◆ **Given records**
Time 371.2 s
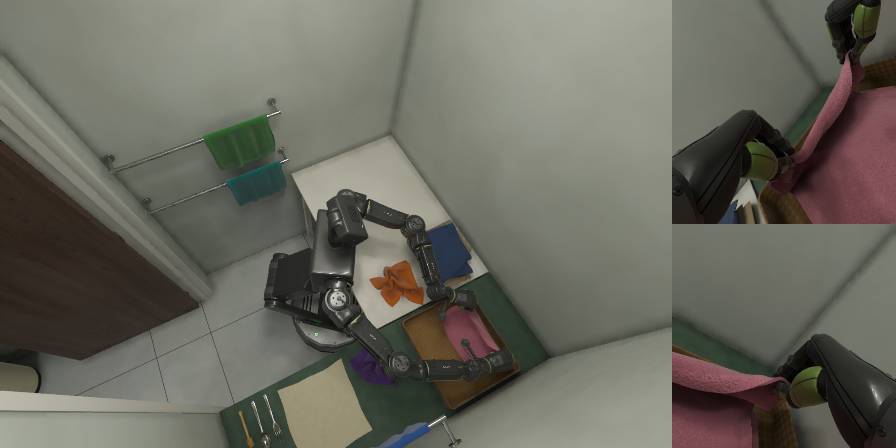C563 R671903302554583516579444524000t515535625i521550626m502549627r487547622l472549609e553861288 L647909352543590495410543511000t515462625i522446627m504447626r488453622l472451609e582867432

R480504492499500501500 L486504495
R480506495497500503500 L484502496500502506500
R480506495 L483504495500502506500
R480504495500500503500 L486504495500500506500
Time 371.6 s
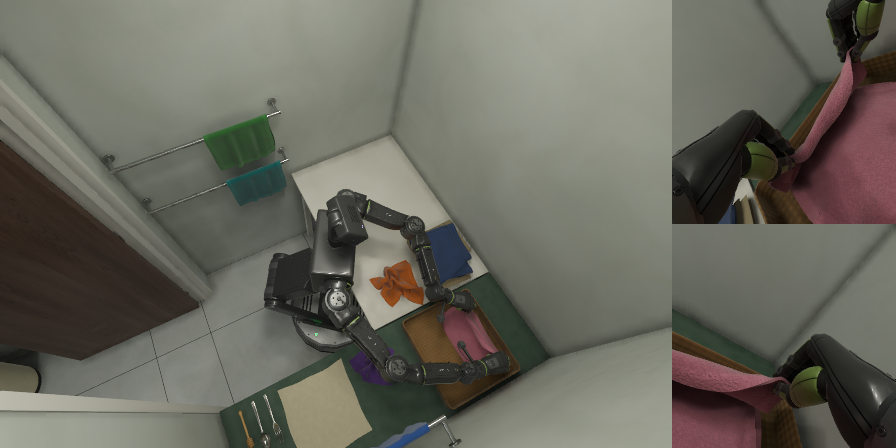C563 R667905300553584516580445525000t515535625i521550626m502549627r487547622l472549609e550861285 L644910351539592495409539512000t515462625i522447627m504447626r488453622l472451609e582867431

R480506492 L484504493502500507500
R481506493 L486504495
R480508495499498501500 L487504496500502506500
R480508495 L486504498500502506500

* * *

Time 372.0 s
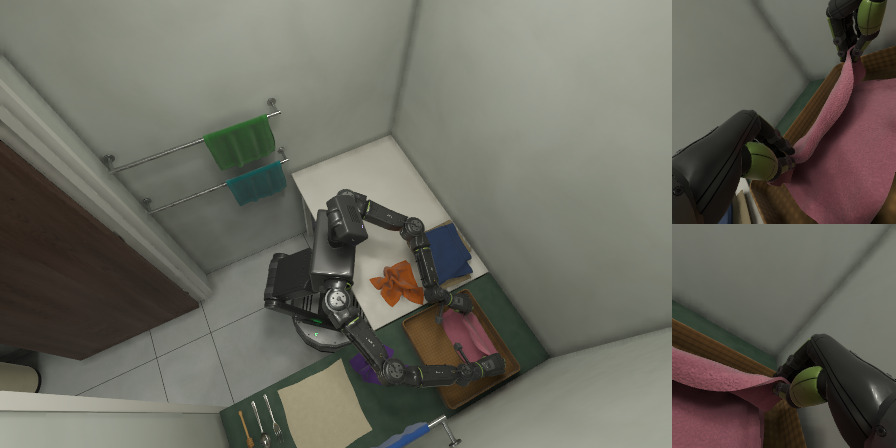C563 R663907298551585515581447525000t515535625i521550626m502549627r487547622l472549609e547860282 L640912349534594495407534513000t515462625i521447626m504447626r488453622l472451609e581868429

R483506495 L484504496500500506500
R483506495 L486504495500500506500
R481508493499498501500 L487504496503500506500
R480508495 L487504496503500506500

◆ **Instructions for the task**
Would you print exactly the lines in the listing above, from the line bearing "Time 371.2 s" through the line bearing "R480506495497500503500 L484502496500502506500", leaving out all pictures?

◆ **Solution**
Time 371.2 s
C563 R671903302554583516579444524000t515535625i521550626m502549627r487547622l472549609e553861288 L647909352543590495410543511000t515462625i522446627m504447626r488453622l472451609e582867432

R480504492499500501500 L486504495
R480506495497500503500 L484502496500502506500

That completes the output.